Even worse. In fact, even the most famous results are not so popular in the open source world. I work on CV & RL, so I'll mention some most famous results in these field:

  1. ResNet (and variants) on ImageNet. Modern DL frameworks today usually have their official implementations.
  2. Faster R-CNN on COCO. The original code release was based on outdated VGG / caffe / matlab. If we want a modern version (ResNet at least), the only ones I know so far that mention matching COCO performance (within 1 mAP -- this is still not a small gap that can use the "variance excuse") are 1 2 3 4.
  3. Mask R-CNN on COCO. Published 8 months ago, there is literally no success in reproducing its performance on github. There is one which mentions matching performance on cityscapes dataset, though.
  4. DQN/A3C for playing atari games (pong excluded -- it's like MNIST). There are many DQN repos but often didn't mention any comparable scores, and I didn't check further. For A3C the only good ones I know are 1 2 3 4.

In fact, most github repos that claim to "reproduce" these papers only implement the method, not the experiments. They do "appear to work", but as said earlier, without a matching experiment we don't know are they correct or not.
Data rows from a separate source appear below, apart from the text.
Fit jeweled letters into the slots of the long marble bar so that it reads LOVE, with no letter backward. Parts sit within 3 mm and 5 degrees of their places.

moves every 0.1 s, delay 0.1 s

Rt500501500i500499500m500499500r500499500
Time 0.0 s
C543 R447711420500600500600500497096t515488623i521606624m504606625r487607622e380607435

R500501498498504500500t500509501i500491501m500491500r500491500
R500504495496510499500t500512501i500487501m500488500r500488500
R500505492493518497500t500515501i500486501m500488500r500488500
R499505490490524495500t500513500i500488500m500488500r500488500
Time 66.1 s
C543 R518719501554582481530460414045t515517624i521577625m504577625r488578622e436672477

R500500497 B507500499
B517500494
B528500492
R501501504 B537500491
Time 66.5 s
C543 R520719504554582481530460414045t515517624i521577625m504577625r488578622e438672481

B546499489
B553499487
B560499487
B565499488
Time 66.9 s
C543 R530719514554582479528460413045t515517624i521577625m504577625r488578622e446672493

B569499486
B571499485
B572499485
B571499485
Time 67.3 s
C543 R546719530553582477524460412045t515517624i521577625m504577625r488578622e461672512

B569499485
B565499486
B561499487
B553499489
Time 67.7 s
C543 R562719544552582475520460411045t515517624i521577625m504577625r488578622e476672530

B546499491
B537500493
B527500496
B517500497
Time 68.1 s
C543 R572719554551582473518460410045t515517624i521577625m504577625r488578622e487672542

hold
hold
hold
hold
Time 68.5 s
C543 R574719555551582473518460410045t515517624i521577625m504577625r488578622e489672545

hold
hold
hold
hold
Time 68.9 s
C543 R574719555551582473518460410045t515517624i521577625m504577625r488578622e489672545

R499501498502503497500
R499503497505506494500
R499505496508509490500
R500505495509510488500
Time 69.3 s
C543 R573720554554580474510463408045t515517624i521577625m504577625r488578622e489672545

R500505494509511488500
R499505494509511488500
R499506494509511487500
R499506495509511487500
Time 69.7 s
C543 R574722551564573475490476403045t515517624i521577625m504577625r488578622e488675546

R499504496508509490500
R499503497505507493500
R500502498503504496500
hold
Also, if we check DL frameworks in the above links, the world is dominated by tensorflow, pytorch and mxnet. Caffe and theano are not doing well today. Another interesting thing is, none of the above results were successfully reproduced in Keras.

What we should do?

ICLR next year has a reproducibility challenge, which is a great signal that the community is addressing this issue. The challenge let students reproduce experiments in ICLR papers, and the rules basically said what we should do:

  • For authors: encouraged to release the code
  • For users of papers: reproduce some experiments in the paper

This post is written from the view of users, e.g. students, researchers trying to follow someone's results, engineers working on DL applications. If you're serious about what you're training, don't get too happy about something that appears to work. Remember that you could be unaware of your mistakes.